Randomized Controlled Trial Comparing Postoperative Pain Following TAH With GA vs. Combined GA + SAB

November 10, 2016 updated by: Jacelyn Larson, University of Saskatchewan

A Randomized Controlled Trial Comparing Postoperative Pain Following Total Abdominal Hysterectomy With General Anesthetic vs. Combined General and Spinal Anesthetic

The investigators hypothesize that a spinal anesthetic administered prior to the induction of general anesthesia will result in reduced need for pain medication and reduced postoperative pain, as well as reduced hospital stay following a total abdominal hysterectomy.

Study Overview

Study Type

Interventional

Phase

  • Not Applicable

Contacts and Locations

This section provides the contact details for those conducting the study, and information on where this study is being conducted.

Study Locations

    • Saskatchewan
      • Saskatoon, Saskatchewan, Canada, S7K0M7
        • Saskatoon City Hospital

Participation Criteria

Researchers look for people who fit a certain description, called eligibility criteria. Some examples of these criteria are a person's general health condition or prior treatments.

Eligibility Criteria

Ages Eligible for Study

18 years to 65 years (Adult, Older Adult)

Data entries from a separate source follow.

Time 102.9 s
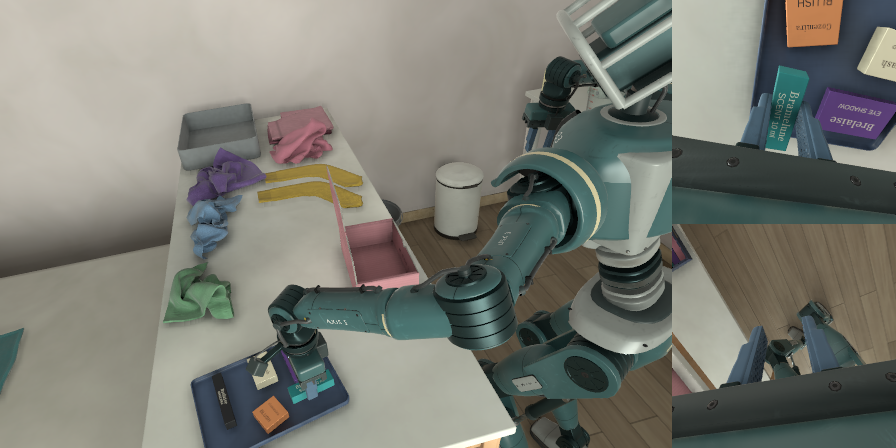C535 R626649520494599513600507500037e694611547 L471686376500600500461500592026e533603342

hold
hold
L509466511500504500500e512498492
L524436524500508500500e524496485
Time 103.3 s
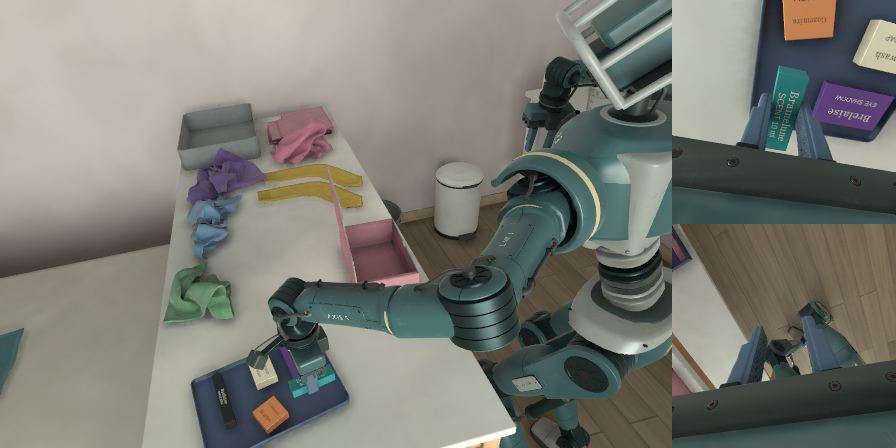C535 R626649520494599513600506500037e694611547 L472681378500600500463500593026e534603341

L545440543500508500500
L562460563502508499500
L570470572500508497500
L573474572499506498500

Accepts Healthy Volunteers

No

Genders Eligible for Study

Female

Description

Inclusion Criteria:

  • American Society of Anesthesiologists' (ASA) I and II patients undergoing elective Total Abdominal Hysterectomy at the Saskatoon City Hospital
  • Lower transverse abdominal incision

Exclusion Criteria:

  • BMI > 40
  • The TAH is treatment for cancer
  • A history of regular opioid use
  • Any medical condition that would make a spinal inadvisable,
  • An allergy or medical condition that would make it inadvisable to receive the drugs used in this study (eg. Peptic ulcer disease), or
  • If you will also be having a salpingo-oophorectomy).

Study Plan

This section provides details of the study plan, including how the study is designed and what the study is measuring.

How is the study designed?

Design Details

  • Primary Purpose: Treatment
  • Allocation: Randomized
  • Interventional Model: Parallel Assignment
  • Masking: None (Open Label)

Arms and Interventions

Participant Group / Arm
Intervention / Treatment
Active Comparator: General Anesthesia

All patients will receive a preoperative multimodal analgesic regime:

  • Tylenol® 975mg per os
  • Naproxen® 500 mg per os

Group I (General anesthetic) patients will receive a general anesthetic :

  • Midazolam 1 - 2 mg intravenously
  • Fentanyl 1 - 2 ug/kg intravenously
  • Propofol 1-3 mg/kg intravenously
  • Rocuronium 0.3 - 0.9mg/kg intravenously
  • followed by endotracheal intubation. Maintenance of anesthesia with sevoflurane, oxygen and air.
  • Intraoperative Morphine 0 - 0.3mg/kg or Fentanyl 0 - 7.5ug/kg. to maintain MAP and heart rate within 20% of baseline.
  • Phenylephrine and Ephedrine can be used to support blood pressure and heart rate within 20% of baseline.
  • Dexamethasone 4mg and Ondansetron 4mg intravenously
  • Neostigmine 3mg and Glycopyrrolate 0.6mg intravenously

Patients will receive a Morphine PCA as per protocol that will be initiated in the Post Anesthetic Care Unit (PACU).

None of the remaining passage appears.